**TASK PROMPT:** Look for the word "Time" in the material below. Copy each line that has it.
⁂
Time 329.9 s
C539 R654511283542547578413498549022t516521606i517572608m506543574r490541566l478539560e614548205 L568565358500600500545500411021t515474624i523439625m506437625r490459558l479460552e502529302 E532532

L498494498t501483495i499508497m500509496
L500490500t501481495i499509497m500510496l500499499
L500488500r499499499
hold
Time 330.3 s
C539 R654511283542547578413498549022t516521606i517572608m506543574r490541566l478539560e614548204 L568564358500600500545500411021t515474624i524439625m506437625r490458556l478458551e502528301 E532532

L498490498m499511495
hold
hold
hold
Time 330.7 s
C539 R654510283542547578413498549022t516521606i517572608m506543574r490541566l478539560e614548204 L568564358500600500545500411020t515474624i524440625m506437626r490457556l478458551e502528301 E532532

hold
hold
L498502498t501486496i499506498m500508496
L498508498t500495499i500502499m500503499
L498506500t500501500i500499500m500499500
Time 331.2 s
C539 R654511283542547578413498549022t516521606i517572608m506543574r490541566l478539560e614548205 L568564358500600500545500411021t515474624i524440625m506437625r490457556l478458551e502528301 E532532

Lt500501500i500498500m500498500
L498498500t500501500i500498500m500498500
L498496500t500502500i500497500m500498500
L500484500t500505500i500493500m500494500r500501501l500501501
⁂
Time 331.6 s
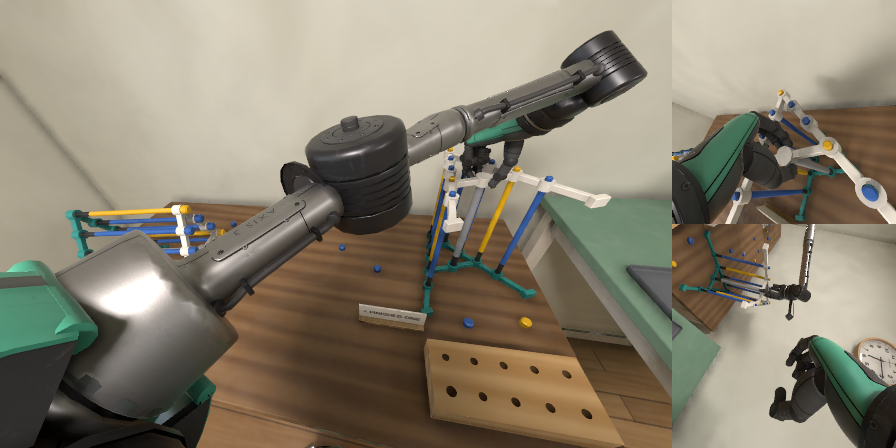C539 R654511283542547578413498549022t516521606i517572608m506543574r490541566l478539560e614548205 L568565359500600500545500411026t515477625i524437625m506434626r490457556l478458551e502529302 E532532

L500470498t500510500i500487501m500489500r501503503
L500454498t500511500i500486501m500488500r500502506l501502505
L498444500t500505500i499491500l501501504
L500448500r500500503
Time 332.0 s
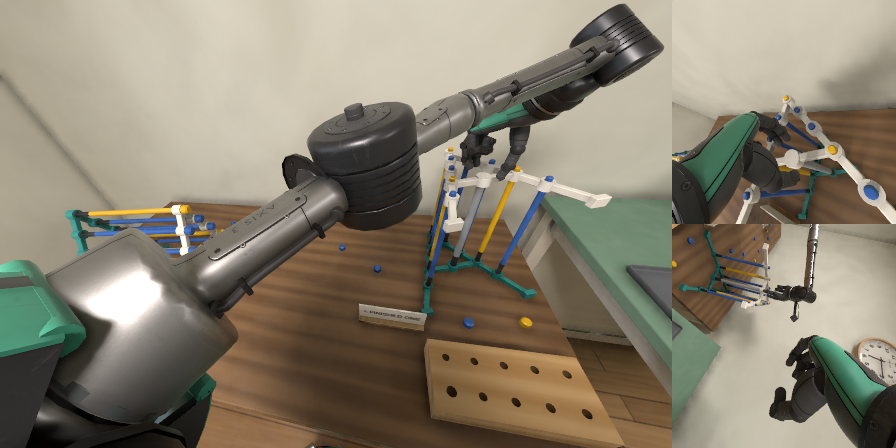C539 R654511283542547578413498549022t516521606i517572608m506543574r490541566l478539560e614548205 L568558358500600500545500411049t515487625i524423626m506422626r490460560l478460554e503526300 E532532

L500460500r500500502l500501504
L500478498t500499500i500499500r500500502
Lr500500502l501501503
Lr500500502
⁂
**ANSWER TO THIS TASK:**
Time 329.9 s
Time 330.3 s
Time 330.7 s
Time 331.2 s
Time 331.6 s
Time 332.0 s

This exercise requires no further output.